Functional categorization of DRPs was obtained using Mercator software for automated sequence annotation29, selecting S. lycopersicum, SwissProt-UniProtKB plant proteins, KOG clusters, and InterPro scan, with a cut-off value of 80. Then, information on DRPs was integrated with data from scientific literature and assigned to Bevan functional classes30.

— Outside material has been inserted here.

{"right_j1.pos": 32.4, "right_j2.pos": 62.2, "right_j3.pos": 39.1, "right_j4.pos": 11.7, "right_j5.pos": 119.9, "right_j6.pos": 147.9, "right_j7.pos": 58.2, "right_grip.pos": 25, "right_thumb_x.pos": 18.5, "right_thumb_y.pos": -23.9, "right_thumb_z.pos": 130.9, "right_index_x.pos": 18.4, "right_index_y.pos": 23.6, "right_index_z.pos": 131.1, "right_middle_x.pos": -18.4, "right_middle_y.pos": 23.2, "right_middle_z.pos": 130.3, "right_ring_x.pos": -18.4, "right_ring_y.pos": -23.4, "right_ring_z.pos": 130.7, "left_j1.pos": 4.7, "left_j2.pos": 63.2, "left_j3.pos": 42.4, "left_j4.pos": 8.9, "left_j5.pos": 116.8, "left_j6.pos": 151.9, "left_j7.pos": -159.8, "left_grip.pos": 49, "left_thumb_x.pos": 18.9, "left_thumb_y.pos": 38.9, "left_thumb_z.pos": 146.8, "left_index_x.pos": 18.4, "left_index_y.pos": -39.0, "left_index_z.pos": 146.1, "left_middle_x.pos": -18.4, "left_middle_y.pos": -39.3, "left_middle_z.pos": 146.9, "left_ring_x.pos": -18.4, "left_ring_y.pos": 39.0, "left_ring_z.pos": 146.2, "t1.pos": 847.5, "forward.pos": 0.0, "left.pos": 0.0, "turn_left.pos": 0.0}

Determination of free proline

Free proline content was determined as already described58. Concisely, 0.5 g of eight-week-old tomato leaves were homogenized in liquid N2, resuspended in 1 ml of 70% v/v ethanol, and centrifuged for 20 min at 13,000 g, at 4 °C. The supernatant (500 µl) was collected and incubated with 1.5 ml of reagent containing 1% w/v ninhydrin, 60% v/v acetic acid, and 20% v/v ethanol, for 20 min, at 95 °C. The absorbance of the samples was measured at 520 nm with a spectrophotometer, and proline concentration was calculated using proline as the standard.

Total chlorophyll assay

Total chlorophyll content was determined as already described25. One hundred mg of leaves from salt-stressed and control plants, which were previously biostimulated or not with triacontanol, were incubated at 65 °C for 90 min in 5 ml of 80% v/v acetone. Samples were then cooled at 25 °C, and the supernatant was collected. Total chlorophyll concentration was determined by measuring the absorbance at 663 and 645 nm.

Statistical analysis

Each experiment was performed at least three times. Statistical significance was assessed by unpaired Student’s t-test. All values are expressed as means ± S.E.M.